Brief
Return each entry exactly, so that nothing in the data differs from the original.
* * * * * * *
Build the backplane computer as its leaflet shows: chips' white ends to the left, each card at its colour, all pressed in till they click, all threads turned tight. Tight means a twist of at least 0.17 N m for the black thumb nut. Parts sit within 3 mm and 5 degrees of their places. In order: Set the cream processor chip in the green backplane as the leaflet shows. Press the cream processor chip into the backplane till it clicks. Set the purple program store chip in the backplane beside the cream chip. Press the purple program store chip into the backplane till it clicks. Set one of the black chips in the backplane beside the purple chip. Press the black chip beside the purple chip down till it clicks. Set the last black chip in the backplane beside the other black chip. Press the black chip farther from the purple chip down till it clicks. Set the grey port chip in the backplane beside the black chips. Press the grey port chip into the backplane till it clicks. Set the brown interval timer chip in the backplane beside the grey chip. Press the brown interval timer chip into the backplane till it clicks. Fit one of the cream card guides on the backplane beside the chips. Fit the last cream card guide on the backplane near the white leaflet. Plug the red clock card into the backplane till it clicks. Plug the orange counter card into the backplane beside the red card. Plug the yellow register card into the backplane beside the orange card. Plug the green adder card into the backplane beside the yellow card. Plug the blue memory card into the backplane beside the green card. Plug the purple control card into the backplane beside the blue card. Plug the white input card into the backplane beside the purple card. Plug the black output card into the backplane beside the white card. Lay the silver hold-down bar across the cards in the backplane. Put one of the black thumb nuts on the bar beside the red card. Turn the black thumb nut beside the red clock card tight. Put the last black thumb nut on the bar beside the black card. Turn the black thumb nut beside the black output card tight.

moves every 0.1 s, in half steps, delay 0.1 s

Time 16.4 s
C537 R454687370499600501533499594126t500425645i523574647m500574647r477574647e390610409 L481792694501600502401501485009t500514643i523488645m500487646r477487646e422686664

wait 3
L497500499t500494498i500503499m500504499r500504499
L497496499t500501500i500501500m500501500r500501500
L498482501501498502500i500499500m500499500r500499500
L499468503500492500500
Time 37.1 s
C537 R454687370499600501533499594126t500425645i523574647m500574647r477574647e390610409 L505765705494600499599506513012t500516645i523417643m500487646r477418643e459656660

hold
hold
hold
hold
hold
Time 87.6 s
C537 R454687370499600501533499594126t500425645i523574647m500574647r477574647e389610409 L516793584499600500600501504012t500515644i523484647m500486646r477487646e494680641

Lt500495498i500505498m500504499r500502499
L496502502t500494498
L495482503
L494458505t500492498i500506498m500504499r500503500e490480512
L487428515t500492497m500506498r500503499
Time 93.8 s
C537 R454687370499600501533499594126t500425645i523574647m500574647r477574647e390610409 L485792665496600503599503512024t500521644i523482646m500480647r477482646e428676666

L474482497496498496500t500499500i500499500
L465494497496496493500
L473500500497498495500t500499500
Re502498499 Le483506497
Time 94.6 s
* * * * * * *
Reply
Build the backplane computer as its leaflet shows: chips' white ends to the left, each card at its colour, all pressed in till they click, all threads turned tight. Tight means a twist of at least 0.17 N m for the black thumb nut. Parts sit within 3 mm and 5 degrees of their places. In order: Set the cream processor chip in the green backplane as the leaflet shows. Press the cream processor chip into the backplane till it clicks. Set the purple program store chip in the backplane beside the cream chip. Press the purple program store chip into the backplane till it clicks. Set one of the black chips in the backplane beside the purple chip. Press the black chip beside the purple chip down till it clicks. Set the last black chip in the backplane beside the other black chip. Press the black chip farther from the purple chip down till it clicks. Set the grey port chip in the backplane beside the black chips. Press the grey port chip into the backplane till it clicks. Set the brown interval timer chip in the backplane beside the grey chip. Press the brown interval timer chip into the backplane till it clicks. Fit one of the cream card guides on the backplane beside the chips. Fit the last cream card guide on the backplane near the white leaflet. Plug the red clock card into the backplane till it clicks. Plug the orange counter card into the backplane beside the red card. Plug the yellow register card into the backplane beside the orange card. Plug the green adder card into the backplane beside the yellow card. Plug the blue memory card into the backplane beside the green card. Plug the purple control card into the backplane beside the blue card. Plug the white input card into the backplane beside the purple card. Plug the black output card into the backplane beside the white card. Lay the silver hold-down bar across the cards in the backplane. Put one of the black thumb nuts on the bar beside the red card. Turn the black thumb nut beside the red clock card tight. Put the last black thumb nut on the bar beside the black card. Turn the black thumb nut beside the black output card tight.

moves every 0.1 s, in half steps, delay 0.1 s

Time 16.4 s
C537 R454687370499600501533499594126t500425645i523574647m500574647r477574647e390610409 L481792694501600502401501485009t500514643i523488645m500487646r477487646e422686664

wait 3
L497500499t500494498i500503499m500504499r500504499
L497496499t500501500i500501500m500501500r500501500
L498482501501498502500i500499500m500499500r500499500
L499468503500492500500
Time 37.1 s
C537 R454687370499600501533499594126t500425645i523574647m500574647r477574647e390610409 L505765705494600499599506513012t500516645i523417643m500487646r477418643e459656660

hold
hold
hold
hold
hold
Time 87.6 s
C537 R454687370499600501533499594126t500425645i523574647m500574647r477574647e389610409 L516793584499600500600501504012t500515644i523484647m500486646r477487646e494680641

Lt500495498i500505498m500504499r500502499
L496502502t500494498
L495482503
L494458505t500492498i500506498m500504499r500503500e490480512
L487428515t500492497m500506498r500503499
Time 93.8 s
C537 R454687370499600501533499594126t500425645i523574647m500574647r477574647e390610409 L485792665496600503599503512024t500521644i523482646m500480647r477482646e428676666

L474482497496498496500t500499500i500499500
L465494497496496493500
L473500500497498495500t500499500
Re502498499 Le483506497
Time 94.6 s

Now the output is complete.